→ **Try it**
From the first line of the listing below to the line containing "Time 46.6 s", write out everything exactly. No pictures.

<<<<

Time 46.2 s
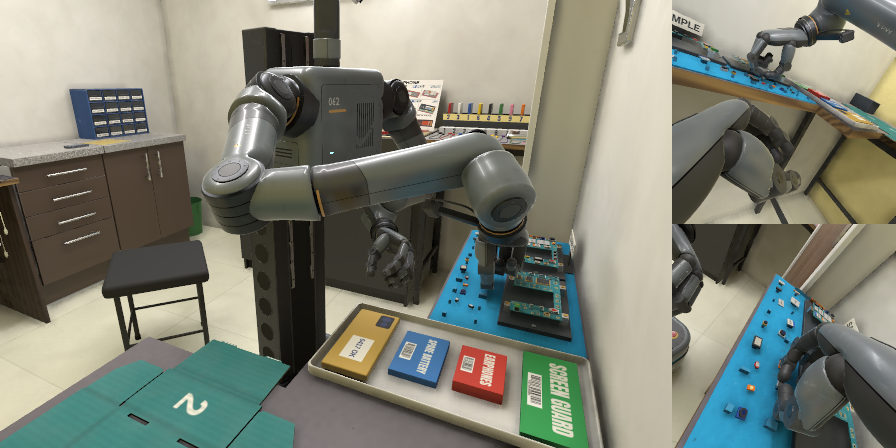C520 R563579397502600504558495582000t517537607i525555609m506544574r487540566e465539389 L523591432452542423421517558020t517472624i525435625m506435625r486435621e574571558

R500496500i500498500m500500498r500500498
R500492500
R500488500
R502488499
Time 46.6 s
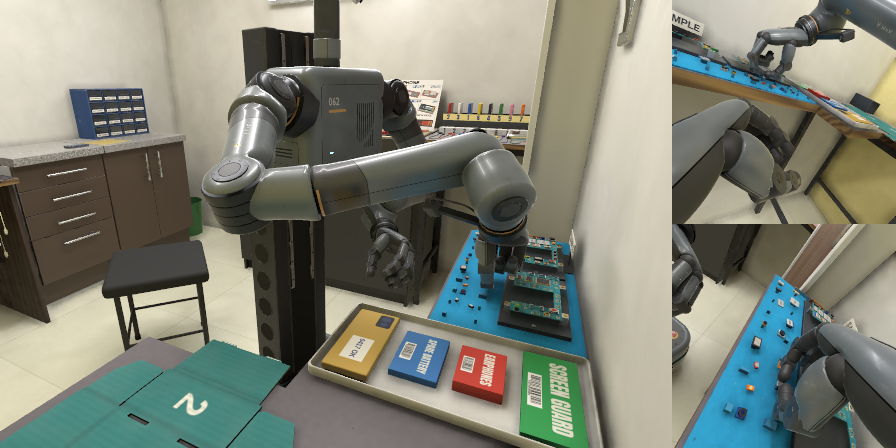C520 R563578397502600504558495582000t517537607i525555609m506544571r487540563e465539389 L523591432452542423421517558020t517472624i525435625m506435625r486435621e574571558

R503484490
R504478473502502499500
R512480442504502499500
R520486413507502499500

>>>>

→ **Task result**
Time 46.2 s
C520 R563579397502600504558495582000t517537607i525555609m506544574r487540566e465539389 L523591432452542423421517558020t517472624i525435625m506435625r486435621e574571558

R500496500i500498500m500500498r500500498
R500492500
R500488500
R502488499
Time 46.6 s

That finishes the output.